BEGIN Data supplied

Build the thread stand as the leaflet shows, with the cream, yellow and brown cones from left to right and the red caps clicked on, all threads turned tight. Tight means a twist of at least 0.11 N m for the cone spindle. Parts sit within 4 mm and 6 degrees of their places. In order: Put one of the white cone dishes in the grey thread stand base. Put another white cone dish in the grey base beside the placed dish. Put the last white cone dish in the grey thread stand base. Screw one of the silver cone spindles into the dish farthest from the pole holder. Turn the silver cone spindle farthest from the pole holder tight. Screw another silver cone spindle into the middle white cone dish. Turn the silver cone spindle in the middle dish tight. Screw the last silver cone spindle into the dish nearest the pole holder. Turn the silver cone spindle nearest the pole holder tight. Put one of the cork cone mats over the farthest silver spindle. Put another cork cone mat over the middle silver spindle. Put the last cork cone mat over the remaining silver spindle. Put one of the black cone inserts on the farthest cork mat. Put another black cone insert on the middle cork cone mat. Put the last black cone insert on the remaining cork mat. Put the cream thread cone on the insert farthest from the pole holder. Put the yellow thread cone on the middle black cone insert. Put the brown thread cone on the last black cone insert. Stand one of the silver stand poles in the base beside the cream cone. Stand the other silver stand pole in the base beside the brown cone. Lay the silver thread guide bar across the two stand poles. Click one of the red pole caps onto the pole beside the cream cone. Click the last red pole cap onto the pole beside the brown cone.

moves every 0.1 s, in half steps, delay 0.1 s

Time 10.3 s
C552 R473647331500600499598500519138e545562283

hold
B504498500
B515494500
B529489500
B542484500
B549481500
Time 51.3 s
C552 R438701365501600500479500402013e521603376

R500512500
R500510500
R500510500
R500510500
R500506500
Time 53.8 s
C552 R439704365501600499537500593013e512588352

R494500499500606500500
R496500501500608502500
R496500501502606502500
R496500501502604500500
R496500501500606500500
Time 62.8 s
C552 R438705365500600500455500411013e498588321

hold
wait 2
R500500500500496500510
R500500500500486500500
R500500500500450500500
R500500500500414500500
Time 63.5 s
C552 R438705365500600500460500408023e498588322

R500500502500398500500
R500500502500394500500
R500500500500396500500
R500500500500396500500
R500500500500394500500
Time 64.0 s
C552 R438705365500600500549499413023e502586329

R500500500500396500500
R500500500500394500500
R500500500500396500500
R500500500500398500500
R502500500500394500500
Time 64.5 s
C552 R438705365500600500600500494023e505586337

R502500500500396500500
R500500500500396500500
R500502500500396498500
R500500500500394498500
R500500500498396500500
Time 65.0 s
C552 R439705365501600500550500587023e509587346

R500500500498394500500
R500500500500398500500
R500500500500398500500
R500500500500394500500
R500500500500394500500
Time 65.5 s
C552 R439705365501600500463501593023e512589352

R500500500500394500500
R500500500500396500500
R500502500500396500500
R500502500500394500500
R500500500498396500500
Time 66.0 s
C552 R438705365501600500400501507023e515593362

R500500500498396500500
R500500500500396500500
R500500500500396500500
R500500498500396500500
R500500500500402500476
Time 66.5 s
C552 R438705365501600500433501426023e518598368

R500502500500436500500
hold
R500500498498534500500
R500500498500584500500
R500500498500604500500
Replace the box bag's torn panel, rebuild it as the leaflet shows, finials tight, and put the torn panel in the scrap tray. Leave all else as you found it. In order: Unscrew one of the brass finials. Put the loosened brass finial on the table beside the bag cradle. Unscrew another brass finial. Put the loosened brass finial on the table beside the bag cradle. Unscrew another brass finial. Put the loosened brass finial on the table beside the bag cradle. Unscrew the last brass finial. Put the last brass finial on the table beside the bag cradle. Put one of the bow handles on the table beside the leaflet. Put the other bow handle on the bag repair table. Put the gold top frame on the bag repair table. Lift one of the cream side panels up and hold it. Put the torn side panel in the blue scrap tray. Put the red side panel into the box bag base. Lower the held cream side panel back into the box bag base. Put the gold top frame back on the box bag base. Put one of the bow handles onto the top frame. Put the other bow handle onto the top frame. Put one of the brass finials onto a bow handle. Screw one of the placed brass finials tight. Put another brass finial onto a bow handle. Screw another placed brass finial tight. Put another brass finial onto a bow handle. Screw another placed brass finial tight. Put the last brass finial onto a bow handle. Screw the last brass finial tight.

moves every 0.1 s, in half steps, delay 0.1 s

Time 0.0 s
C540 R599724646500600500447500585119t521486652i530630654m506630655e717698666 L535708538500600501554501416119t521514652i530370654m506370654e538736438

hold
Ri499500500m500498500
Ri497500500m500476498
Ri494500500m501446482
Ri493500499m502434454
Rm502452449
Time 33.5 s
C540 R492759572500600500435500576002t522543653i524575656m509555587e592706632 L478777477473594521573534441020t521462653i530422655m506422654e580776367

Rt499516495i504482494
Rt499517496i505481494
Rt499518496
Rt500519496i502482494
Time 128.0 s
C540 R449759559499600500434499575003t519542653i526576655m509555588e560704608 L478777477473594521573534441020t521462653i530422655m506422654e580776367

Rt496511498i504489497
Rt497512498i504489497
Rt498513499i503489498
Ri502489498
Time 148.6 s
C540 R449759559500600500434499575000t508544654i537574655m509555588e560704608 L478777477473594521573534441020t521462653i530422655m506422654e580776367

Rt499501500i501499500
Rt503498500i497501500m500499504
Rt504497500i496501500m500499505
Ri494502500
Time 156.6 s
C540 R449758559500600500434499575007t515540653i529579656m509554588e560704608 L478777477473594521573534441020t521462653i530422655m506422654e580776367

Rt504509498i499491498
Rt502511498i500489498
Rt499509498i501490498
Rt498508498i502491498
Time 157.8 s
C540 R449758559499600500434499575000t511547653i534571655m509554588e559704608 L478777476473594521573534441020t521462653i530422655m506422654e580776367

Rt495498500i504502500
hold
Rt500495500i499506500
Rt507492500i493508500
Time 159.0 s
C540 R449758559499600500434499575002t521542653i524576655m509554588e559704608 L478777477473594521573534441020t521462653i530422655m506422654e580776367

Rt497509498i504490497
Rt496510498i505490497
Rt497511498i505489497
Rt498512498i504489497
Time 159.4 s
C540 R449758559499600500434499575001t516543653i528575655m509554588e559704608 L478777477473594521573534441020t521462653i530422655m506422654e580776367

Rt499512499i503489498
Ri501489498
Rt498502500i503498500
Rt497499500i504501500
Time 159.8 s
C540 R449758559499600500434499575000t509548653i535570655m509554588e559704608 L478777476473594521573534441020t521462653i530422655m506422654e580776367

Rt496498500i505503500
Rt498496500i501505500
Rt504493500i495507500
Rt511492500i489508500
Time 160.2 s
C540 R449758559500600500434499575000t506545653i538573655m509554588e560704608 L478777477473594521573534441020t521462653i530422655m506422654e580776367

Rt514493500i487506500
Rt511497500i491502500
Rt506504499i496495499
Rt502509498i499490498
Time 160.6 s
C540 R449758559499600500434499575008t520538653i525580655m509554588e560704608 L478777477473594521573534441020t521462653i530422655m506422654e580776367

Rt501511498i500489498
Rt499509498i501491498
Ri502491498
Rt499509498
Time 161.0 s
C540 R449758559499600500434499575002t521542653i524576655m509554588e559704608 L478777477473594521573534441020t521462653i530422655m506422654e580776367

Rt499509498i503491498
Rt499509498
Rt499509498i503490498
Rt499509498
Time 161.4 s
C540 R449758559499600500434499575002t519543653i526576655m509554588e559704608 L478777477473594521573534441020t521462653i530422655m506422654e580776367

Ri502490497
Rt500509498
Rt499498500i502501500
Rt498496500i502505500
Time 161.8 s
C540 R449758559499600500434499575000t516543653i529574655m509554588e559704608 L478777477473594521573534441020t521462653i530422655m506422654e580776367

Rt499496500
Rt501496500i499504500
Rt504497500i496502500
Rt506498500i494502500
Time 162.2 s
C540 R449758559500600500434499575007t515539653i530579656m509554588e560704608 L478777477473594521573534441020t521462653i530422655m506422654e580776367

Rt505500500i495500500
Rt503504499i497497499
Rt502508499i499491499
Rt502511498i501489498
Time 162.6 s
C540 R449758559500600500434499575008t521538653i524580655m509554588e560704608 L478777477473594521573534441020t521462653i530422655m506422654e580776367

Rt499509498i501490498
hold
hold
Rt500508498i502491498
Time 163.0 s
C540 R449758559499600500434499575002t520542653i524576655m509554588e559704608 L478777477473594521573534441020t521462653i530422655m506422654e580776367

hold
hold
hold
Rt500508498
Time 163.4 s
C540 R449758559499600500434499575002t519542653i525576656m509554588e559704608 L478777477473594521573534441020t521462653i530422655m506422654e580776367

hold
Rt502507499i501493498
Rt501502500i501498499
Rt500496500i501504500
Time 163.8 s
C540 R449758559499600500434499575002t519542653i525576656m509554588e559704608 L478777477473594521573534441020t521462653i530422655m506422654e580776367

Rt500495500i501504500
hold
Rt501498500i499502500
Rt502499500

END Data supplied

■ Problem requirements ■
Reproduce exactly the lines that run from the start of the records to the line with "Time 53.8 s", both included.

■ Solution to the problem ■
Build the thread stand as the leaflet shows, with the cream, yellow and brown cones from left to right and the red caps clicked on, all threads turned tight. Tight means a twist of at least 0.11 N m for the cone spindle. Parts sit within 4 mm and 6 degrees of their places. In order: Put one of the white cone dishes in the grey thread stand base. Put another white cone dish in the grey base beside the placed dish. Put the last white cone dish in the grey thread stand base. Screw one of the silver cone spindles into the dish farthest from the pole holder. Turn the silver cone spindle farthest from the pole holder tight. Screw another silver cone spindle into the middle white cone dish. Turn the silver cone spindle in the middle dish tight. Screw the last silver cone spindle into the dish nearest the pole holder. Turn the silver cone spindle nearest the pole holder tight. Put one of the cork cone mats over the farthest silver spindle. Put another cork cone mat over the middle silver spindle. Put the last cork cone mat over the remaining silver spindle. Put one of the black cone inserts on the farthest cork mat. Put another black cone insert on the middle cork cone mat. Put the last black cone insert on the remaining cork mat. Put the cream thread cone on the insert farthest from the pole holder. Put the yellow thread cone on the middle black cone insert. Put the brown thread cone on the last black cone insert. Stand one of the silver stand poles in the base beside the cream cone. Stand the other silver stand pole in the base beside the brown cone. Lay the silver thread guide bar across the two stand poles. Click one of the red pole caps onto the pole beside the cream cone. Click the last red pole cap onto the pole beside the brown cone.

moves every 0.1 s, in half steps, delay 0.1 s

Time 10.3 s
C552 R473647331500600499598500519138e545562283

hold
B504498500
B515494500
B529489500
B542484500
B549481500
Time 51.3 s
C552 R438701365501600500479500402013e521603376

R500512500
R500510500
R500510500
R500510500
R500506500
Time 53.8 s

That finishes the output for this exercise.